Peace, be still. Jesus’ words are an echo of the command God gave the infant sea in the story of creation, at least as God tells it in the Book of Job. Sounding for all the world like a mother or father speaking about and speaking to a child, God said to Job, Who shut in the sea with doors when it burst out from the womb? I made the clouds its garment, and thick darkness its swaddling band, and prescribed bounds for it, and set bars and doors, and said, ‘Thus far shall you come, and no farther, and here shall your proud waves be stopped’….Peace, be still. Job had been sitting, miserable and wet, on the wrong side of the sliding glass door, in the middle of the worst storm of his life, his landscape, his endeavors, his livelihood all washed away. All he had left was his faith that God loved him, but when even that began to waver, Job worked himself up into a storm and demanded that God wake up. Do you not care that I am perishing?
Peace, be still, Job, God seems to say. Stop your proud waves. I am here, and I do care, and I hold all things, and you cannot control this storm. But you can cling to me.
Perhaps because of that night on the Sea of Galilee, a storm-tossed boat with a cross for a mast has long been an image for the church. With generations of sailors we cry out to God, "The sea is so wide and our boat is so small…." But Dame Julian of Norwich, a 14th century English mystic, gives us an image of the care that God does indeed have for us, because we are so easily lost, so easily overwhelmed, so very small. Julian wrote, "I saw that [Jesus] is to us everything which is good and comforting for our help. He is our clothing, who wraps and enfolds us for love, embraces us and shelters us, surrounds us for his love, which is so tender that he may never desert us….
"And in this he showed me something small, no bigger than a hazelnut, lying in the palm of my hand, as it seemed to me, and it was as round as a ball. I looked at it with the eye of my understanding and thought: What can this be?

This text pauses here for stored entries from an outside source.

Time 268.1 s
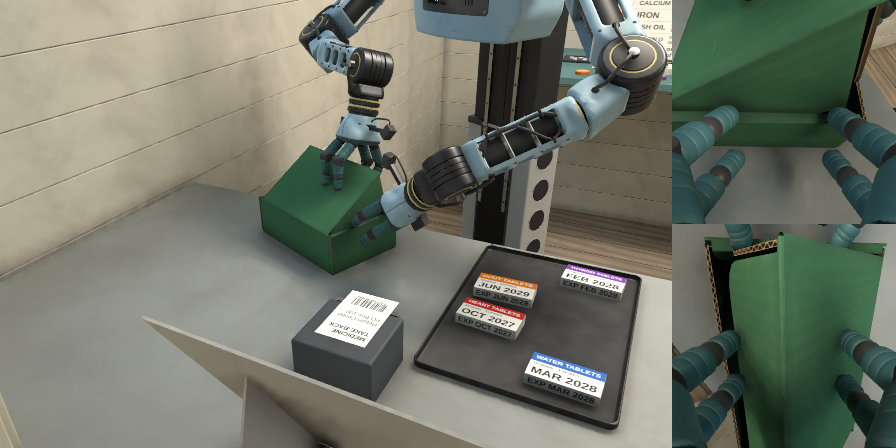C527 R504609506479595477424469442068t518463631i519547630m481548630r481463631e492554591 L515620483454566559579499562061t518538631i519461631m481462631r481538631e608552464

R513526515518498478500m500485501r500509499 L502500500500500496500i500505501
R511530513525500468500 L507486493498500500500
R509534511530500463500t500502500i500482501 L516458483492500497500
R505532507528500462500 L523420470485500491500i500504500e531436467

I was amazed that it could last, for I thought that because of its littleness it would suddenly have fallen into nothing. And I was answered in my understanding: It lasts and always will, because God loves it; and thus everything has being through the love of God.
"In this little thing I saw three properties. The first is that God made it, the second is that God loves it, the third is that God keeps and preserves it."
Why are we still afraid? Have we still no faith?
It’s gonna rain. 100% chance. But Jesus himself calls us to the other side of the sliding glass door, calls us into the boat, as he has called all his disciples, knowing full well that there are storms ahead. In the midst of the whirlwind and in the waves of our own making, he says, Peace, be still – not to the wind and the water, but to us. In the midst of the storm, he wants us to see him, that he is there, he does care, and our little boat, storm-tossed as it may be, is indeed pointed toward the harbor he has prepared, if we would just stop trying to wrestle with it.
"And thus," Dame Julian writes, "Our good Lord answered to all the questions and doubts that I might make, saying full comfortably, ‘I may make all things well; I can make all things well, and I will make all things well, and I shall make all things well. And you yourself shall see that all manner of thing shall be well.’" Amen.